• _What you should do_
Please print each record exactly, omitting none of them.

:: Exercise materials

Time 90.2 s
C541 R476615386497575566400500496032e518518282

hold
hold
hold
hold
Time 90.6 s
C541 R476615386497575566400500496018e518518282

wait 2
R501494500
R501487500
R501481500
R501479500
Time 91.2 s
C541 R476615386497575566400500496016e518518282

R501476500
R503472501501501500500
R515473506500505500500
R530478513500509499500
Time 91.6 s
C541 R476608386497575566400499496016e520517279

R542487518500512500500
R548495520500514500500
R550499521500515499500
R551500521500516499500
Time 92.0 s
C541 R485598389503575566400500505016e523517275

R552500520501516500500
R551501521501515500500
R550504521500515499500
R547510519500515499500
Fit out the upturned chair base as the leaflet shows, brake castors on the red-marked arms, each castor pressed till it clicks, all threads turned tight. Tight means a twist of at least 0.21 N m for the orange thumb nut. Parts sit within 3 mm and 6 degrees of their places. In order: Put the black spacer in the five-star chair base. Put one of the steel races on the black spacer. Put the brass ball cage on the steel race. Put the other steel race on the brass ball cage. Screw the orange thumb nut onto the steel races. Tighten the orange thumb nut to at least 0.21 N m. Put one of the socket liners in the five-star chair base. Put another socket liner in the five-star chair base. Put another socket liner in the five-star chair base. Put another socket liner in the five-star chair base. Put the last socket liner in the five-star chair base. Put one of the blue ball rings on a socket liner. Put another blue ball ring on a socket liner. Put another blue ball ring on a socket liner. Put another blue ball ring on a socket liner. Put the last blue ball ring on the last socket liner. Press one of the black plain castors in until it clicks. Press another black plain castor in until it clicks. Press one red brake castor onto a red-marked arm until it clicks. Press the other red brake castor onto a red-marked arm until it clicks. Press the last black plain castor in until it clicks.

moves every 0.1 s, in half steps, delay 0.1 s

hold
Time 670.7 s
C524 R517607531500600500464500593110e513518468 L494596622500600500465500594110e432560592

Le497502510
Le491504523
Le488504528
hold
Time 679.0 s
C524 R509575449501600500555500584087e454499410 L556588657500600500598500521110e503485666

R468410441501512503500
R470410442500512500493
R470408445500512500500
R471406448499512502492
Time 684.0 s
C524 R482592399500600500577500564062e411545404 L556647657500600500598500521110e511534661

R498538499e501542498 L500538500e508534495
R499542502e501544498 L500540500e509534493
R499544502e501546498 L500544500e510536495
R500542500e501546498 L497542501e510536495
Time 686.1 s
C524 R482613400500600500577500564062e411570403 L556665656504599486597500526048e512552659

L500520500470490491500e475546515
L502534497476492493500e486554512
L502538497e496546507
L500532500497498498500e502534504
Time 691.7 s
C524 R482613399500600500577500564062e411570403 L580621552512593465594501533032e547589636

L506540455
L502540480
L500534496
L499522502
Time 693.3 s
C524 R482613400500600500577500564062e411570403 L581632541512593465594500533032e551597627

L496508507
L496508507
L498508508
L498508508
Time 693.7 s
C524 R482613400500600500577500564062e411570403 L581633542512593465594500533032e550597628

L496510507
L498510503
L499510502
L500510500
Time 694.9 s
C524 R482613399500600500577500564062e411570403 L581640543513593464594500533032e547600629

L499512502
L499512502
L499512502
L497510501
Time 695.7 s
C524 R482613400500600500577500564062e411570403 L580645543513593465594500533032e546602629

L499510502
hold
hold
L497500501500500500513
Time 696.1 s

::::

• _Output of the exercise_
Time 90.2 s
C541 R476615386497575566400500496032e518518282

hold
hold
hold
hold
Time 90.6 s
C541 R476615386497575566400500496018e518518282

wait 2
R501494500
R501487500
R501481500
R501479500
Time 91.2 s
C541 R476615386497575566400500496016e518518282

R501476500
R503472501501501500500
R515473506500505500500
R530478513500509499500
Time 91.6 s
C541 R476608386497575566400499496016e520517279

R542487518500512500500
R548495520500514500500
R550499521500515499500
R551500521500516499500
Time 92.0 s
C541 R485598389503575566400500505016e523517275

R552500520501516500500
R551501521501515500500
R550504521500515499500
R547510519500515499500
Fit out the upturned chair base as the leaflet shows, brake castors on the red-marked arms, each castor pressed till it clicks, all threads turned tight. Tight means a twist of at least 0.21 N m for the orange thumb nut. Parts sit within 3 mm and 6 degrees of their places. In order: Put the black spacer in the five-star chair base. Put one of the steel races on the black spacer. Put the brass ball cage on the steel race. Put the other steel race on the brass ball cage. Screw the orange thumb nut onto the steel races. Tighten the orange thumb nut to at least 0.21 N m. Put one of the socket liners in the five-star chair base. Put another socket liner in the five-star chair base. Put another socket liner in the five-star chair base. Put another socket liner in the five-star chair base. Put the last socket liner in the five-star chair base. Put one of the blue ball rings on a socket liner. Put another blue ball ring on a socket liner. Put another blue ball ring on a socket liner. Put another blue ball ring on a socket liner. Put the last blue ball ring on the last socket liner. Press one of the black plain castors in until it clicks. Press another black plain castor in until it clicks. Press one red brake castor onto a red-marked arm until it clicks. Press the other red brake castor onto a red-marked arm until it clicks. Press the last black plain castor in until it clicks.

moves every 0.1 s, in half steps, delay 0.1 s

hold
Time 670.7 s
C524 R517607531500600500464500593110e513518468 L494596622500600500465500594110e432560592

Le497502510
Le491504523
Le488504528
hold
Time 679.0 s
C524 R509575449501600500555500584087e454499410 L556588657500600500598500521110e503485666

R468410441501512503500
R470410442500512500493
R470408445500512500500
R471406448499512502492
Time 684.0 s
C524 R482592399500600500577500564062e411545404 L556647657500600500598500521110e511534661

R498538499e501542498 L500538500e508534495
R499542502e501544498 L500540500e509534493
R499544502e501546498 L500544500e510536495
R500542500e501546498 L497542501e510536495
Time 686.1 s
C524 R482613400500600500577500564062e411570403 L556665656504599486597500526048e512552659

L500520500470490491500e475546515
L502534497476492493500e486554512
L502538497e496546507
L500532500497498498500e502534504
Time 691.7 s
C524 R482613399500600500577500564062e411570403 L580621552512593465594501533032e547589636

L506540455
L502540480
L500534496
L499522502
Time 693.3 s
C524 R482613400500600500577500564062e411570403 L581632541512593465594500533032e551597627

L496508507
L496508507
L498508508
L498508508
Time 693.7 s
C524 R482613400500600500577500564062e411570403 L581633542512593465594500533032e550597628

L496510507
L498510503
L499510502
L500510500
Time 694.9 s
C524 R482613399500600500577500564062e411570403 L581640543513593464594500533032e547600629

L499512502
L499512502
L499512502
L497510501
Time 695.7 s
C524 R482613400500600500577500564062e411570403 L580645543513593465594500533032e546602629

L499510502
hold
hold
L497500501500500500513
Time 696.1 s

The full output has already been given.